Segwit addresses: same idea, new encoding

Since the Segregated Witness upgrade, the recommended address format is native segwit, encoded with Bech32 instead of Base58Check. P2WPKH (witness pubkey hash) addresses on mainnet start with bc1, and tb1 on testnet. Under the hood it's still essentially "hash of the public key" just packaged differently, and cheaper to spend from thanks to the witness discount we'll get into in a later post.

There's also a "nested" variant, a segwit script wrapped inside a P2SH address created so older, segwit-unaware wallets could still send funds to segwit users. It looks just like a normal P2SH address (prefix 3 / 2) from the sender's point of view.

A quick word on wallets

Wallets generally fall into two camps:

  • Non-deterministic — a pile of independently generated random keys.
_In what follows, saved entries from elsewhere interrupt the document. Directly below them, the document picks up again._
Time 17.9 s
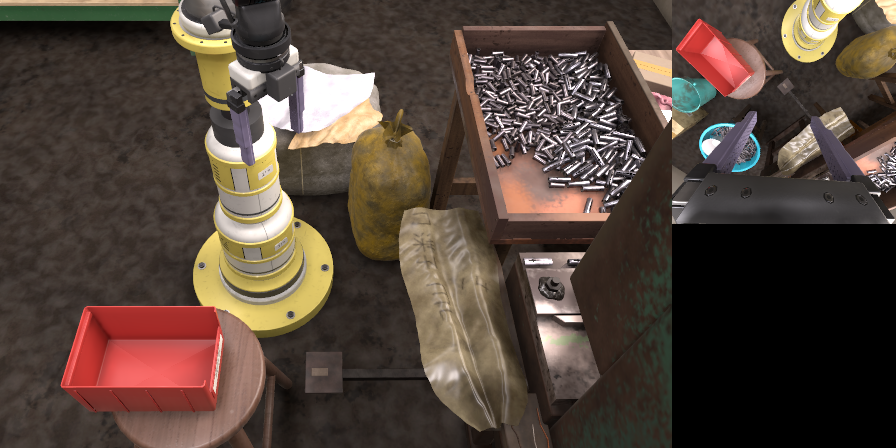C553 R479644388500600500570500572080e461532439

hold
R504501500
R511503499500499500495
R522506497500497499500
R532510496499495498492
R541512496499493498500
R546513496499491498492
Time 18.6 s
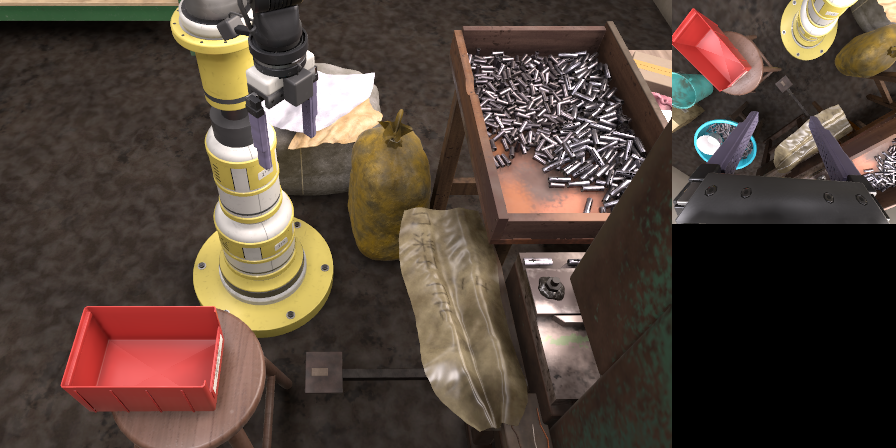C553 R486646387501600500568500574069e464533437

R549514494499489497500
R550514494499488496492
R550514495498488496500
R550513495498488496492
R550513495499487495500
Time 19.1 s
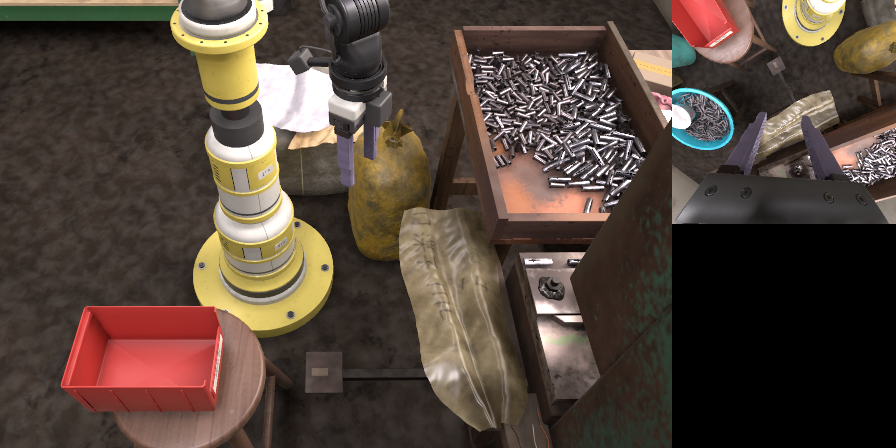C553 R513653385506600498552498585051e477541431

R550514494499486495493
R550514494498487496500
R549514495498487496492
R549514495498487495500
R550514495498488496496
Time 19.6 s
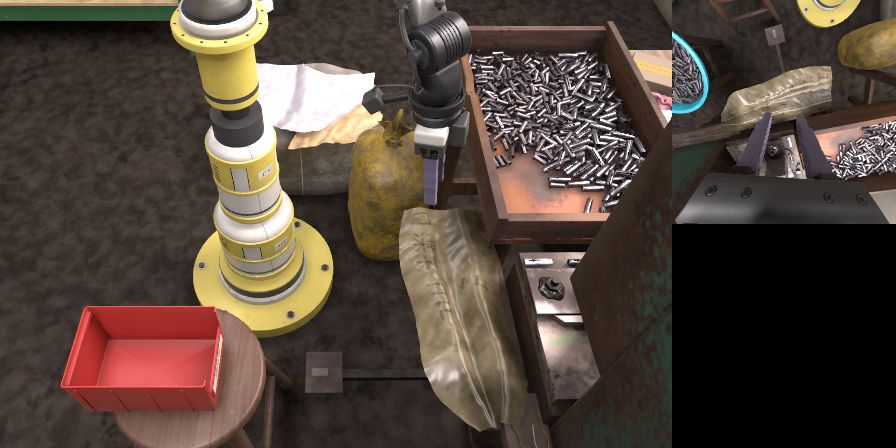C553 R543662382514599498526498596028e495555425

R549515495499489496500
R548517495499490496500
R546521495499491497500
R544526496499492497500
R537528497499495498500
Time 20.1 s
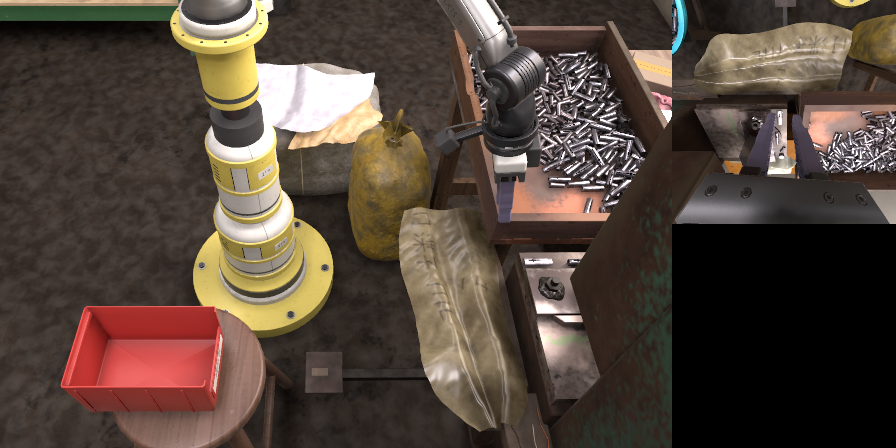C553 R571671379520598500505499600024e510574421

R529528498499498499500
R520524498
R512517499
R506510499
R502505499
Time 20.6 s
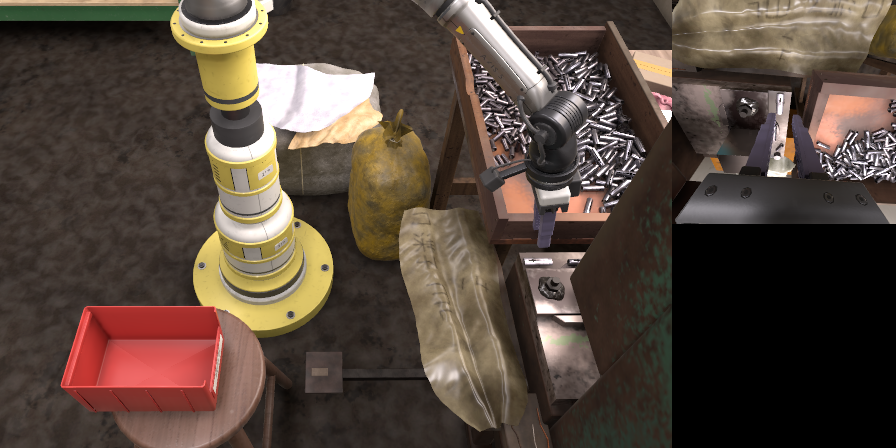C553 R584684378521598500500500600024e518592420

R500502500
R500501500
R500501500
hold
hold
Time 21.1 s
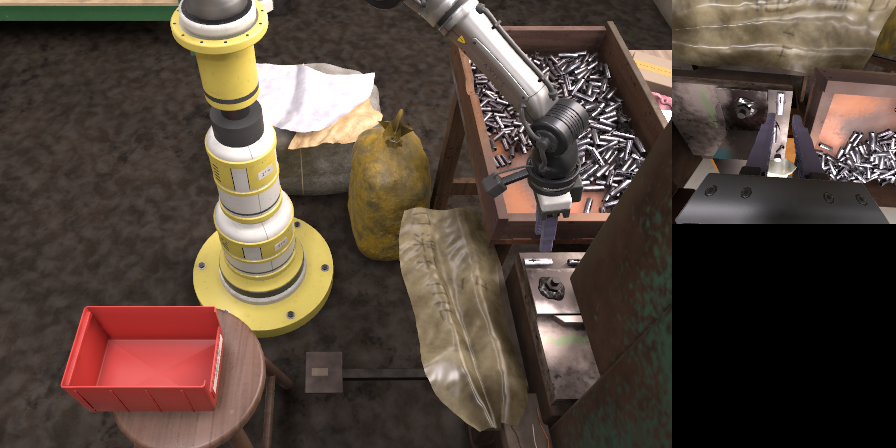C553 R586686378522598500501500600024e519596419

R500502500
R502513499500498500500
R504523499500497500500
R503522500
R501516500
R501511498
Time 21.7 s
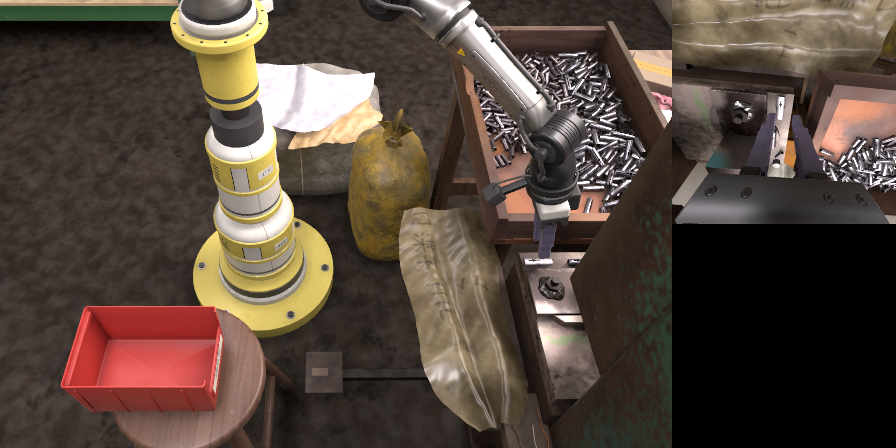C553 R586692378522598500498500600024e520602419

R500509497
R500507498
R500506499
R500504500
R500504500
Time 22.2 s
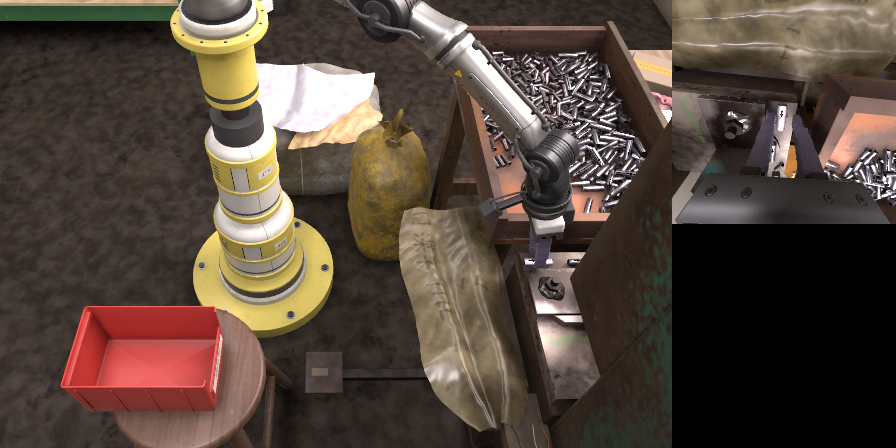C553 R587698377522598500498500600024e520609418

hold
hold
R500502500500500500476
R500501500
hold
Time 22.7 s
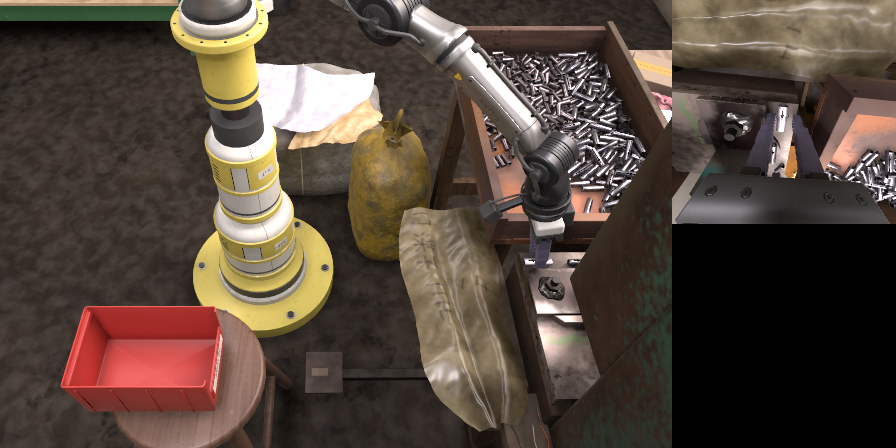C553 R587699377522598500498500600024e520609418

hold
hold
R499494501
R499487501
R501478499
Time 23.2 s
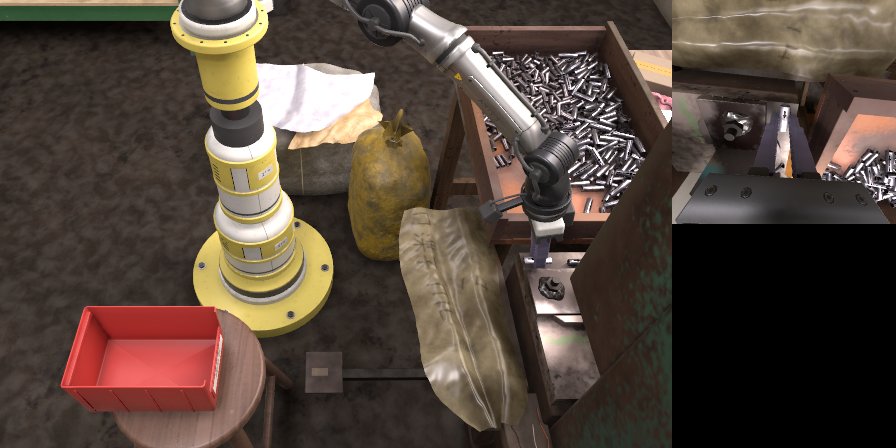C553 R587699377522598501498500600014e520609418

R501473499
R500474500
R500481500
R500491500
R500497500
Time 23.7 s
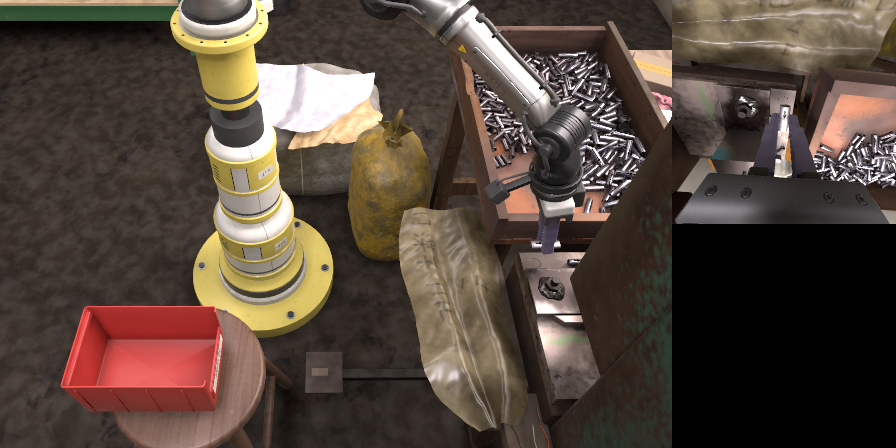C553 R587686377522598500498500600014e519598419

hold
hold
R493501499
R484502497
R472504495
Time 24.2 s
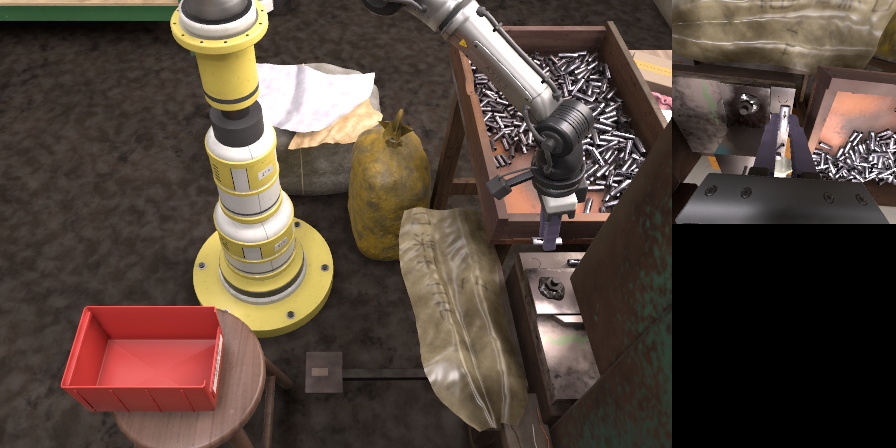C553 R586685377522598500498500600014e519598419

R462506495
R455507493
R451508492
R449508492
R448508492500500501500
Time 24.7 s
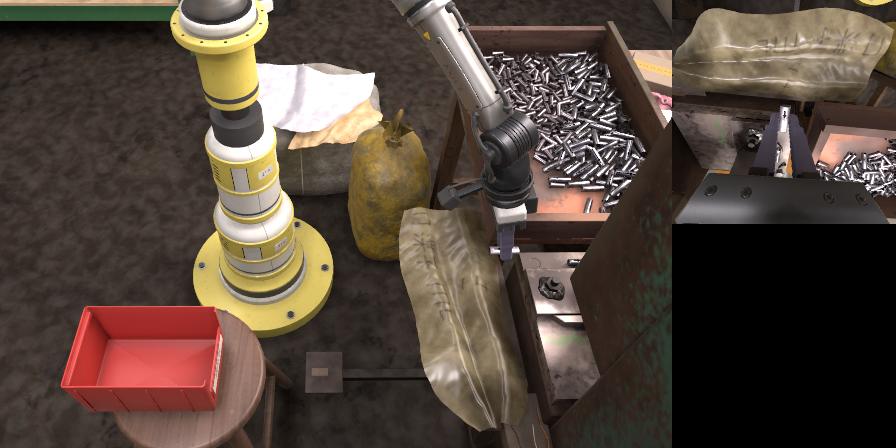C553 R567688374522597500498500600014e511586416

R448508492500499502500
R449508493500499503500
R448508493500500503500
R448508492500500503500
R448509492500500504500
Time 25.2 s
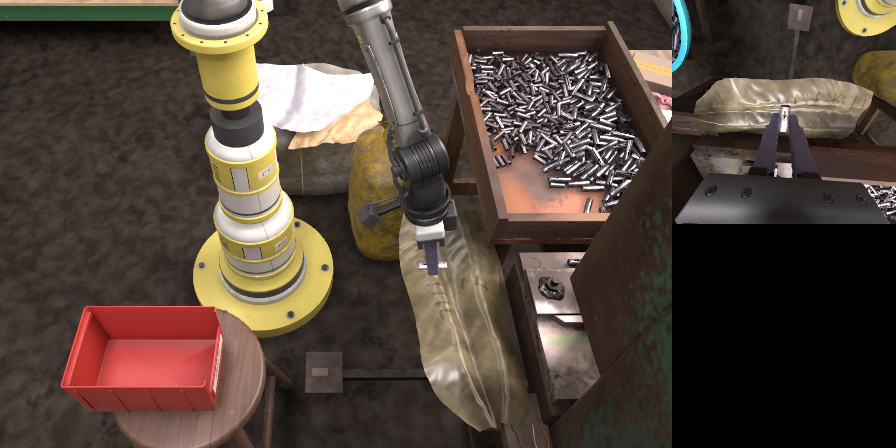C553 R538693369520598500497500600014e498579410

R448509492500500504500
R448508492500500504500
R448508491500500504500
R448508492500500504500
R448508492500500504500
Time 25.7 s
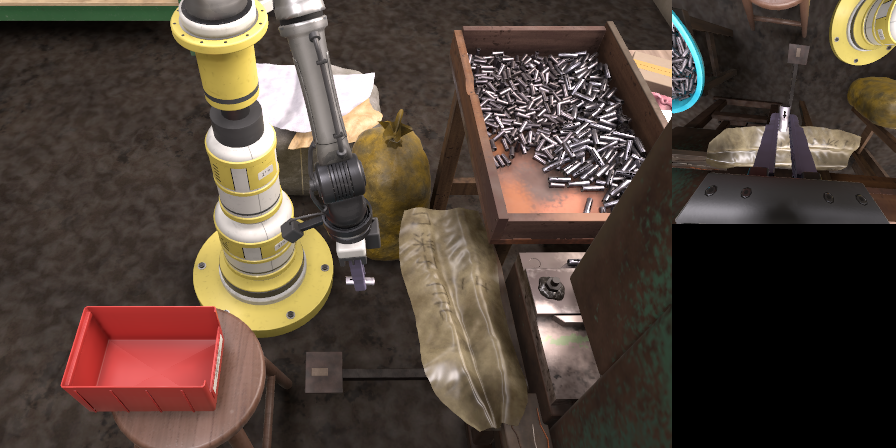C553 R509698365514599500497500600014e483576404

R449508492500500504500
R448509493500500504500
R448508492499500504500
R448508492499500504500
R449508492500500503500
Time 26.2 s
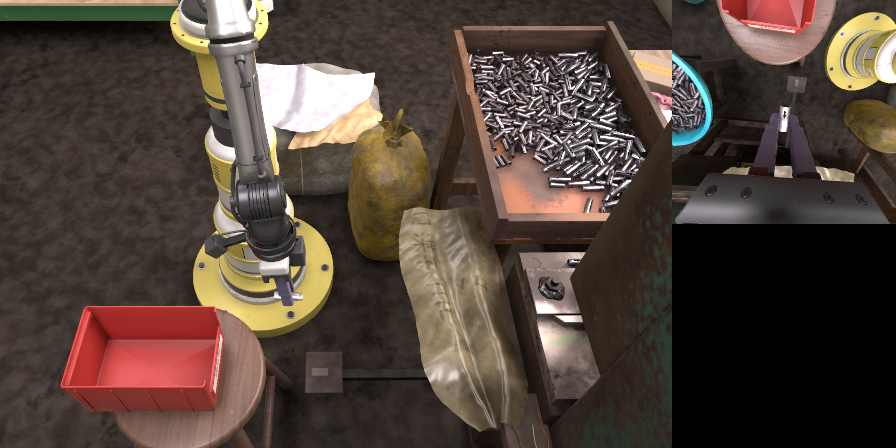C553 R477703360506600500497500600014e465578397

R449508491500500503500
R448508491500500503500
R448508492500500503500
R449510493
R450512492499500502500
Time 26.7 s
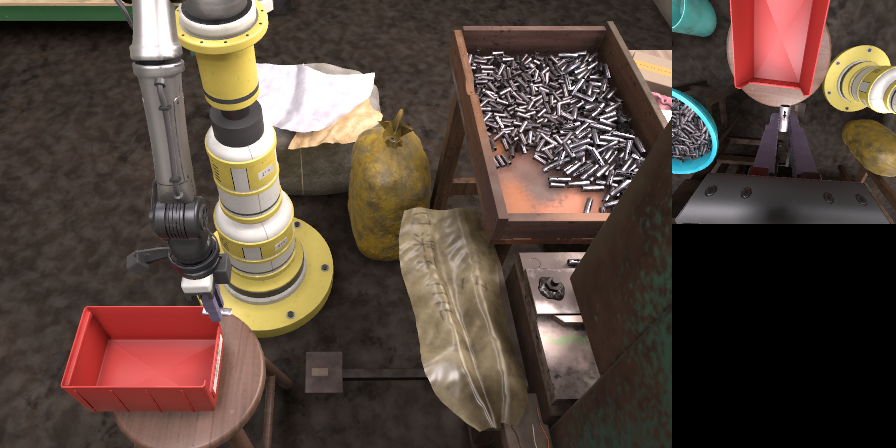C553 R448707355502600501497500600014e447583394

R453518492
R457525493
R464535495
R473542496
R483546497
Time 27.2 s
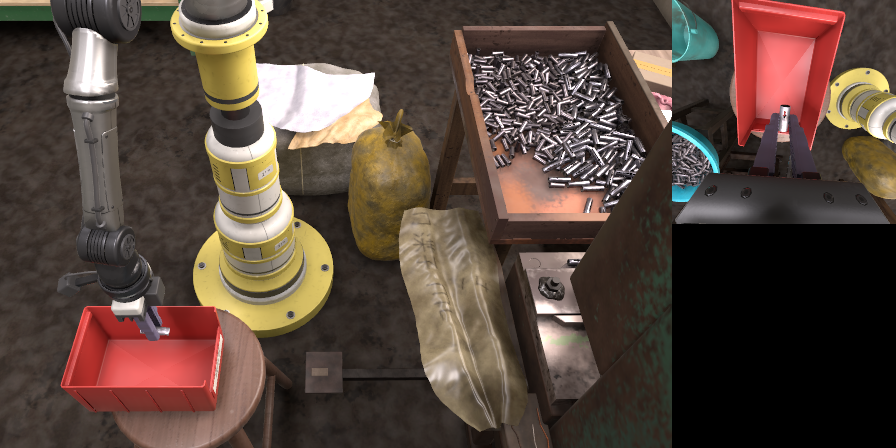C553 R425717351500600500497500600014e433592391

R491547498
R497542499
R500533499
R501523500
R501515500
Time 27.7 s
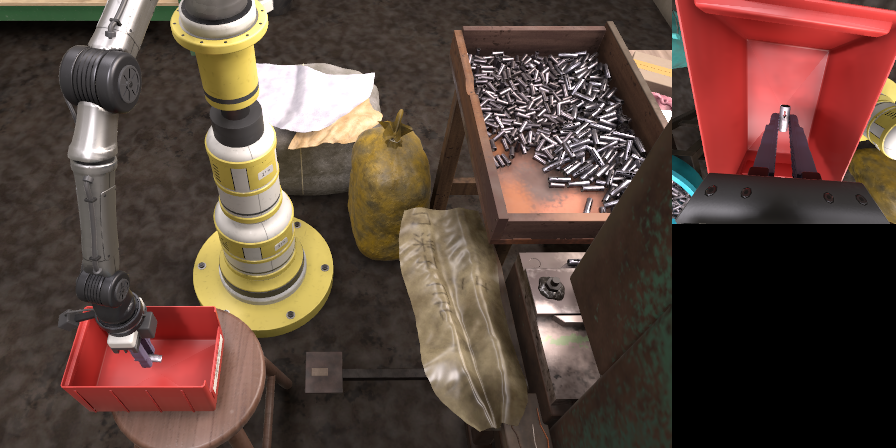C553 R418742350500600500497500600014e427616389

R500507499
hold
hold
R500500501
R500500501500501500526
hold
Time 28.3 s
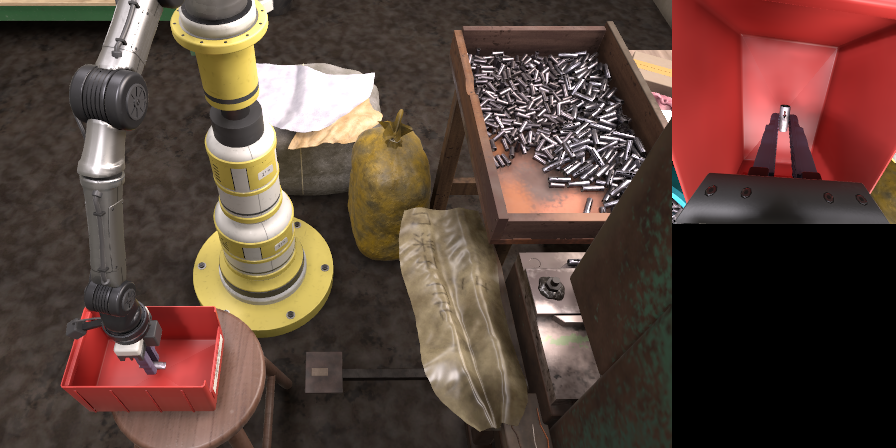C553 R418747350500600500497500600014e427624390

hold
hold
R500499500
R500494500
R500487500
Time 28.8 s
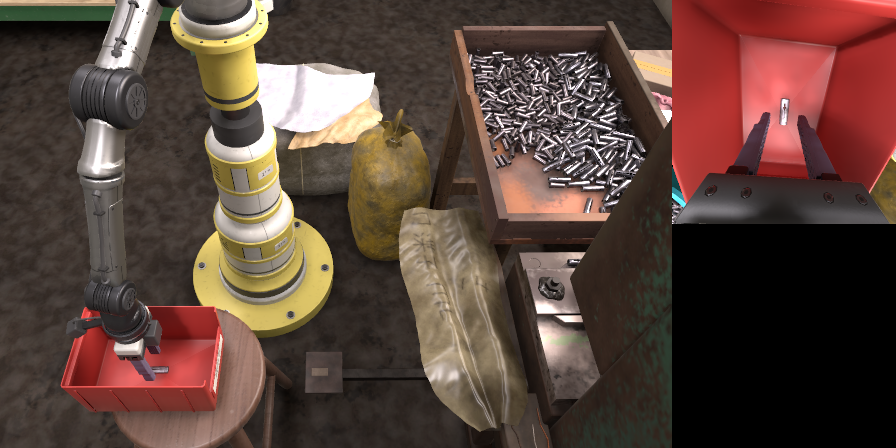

Simple, but every new key means a fresh backup.
  • Deterministic (HD) — a single seed deterministically generates an entire tree of keys. Back up the seed once, and you can always regenerate every address you've ever used. This is what virtually every modern wallet does (BIP-32/39/44).

Vanity addresses, briefly

It's possible to grind random keys until the resulting address starts with a chosen string (1Kostas, for example). Each extra character multiplies the search space by roughly 58 (the size of the Base58 alphabet), so long vanity prefixes get expensive fast which is why dedicated vanity-mining pools exist, using clever elliptic-curve key addition so they never learn your final private key.

Wrapping up

The whole chain: random number - private key - public key via curve multiplication - address via hashing is what makes Bitcoin ownership verifiable without any central authority knowing who you are. Next time you generate an address in code, you'll know exactly what's happening at each step.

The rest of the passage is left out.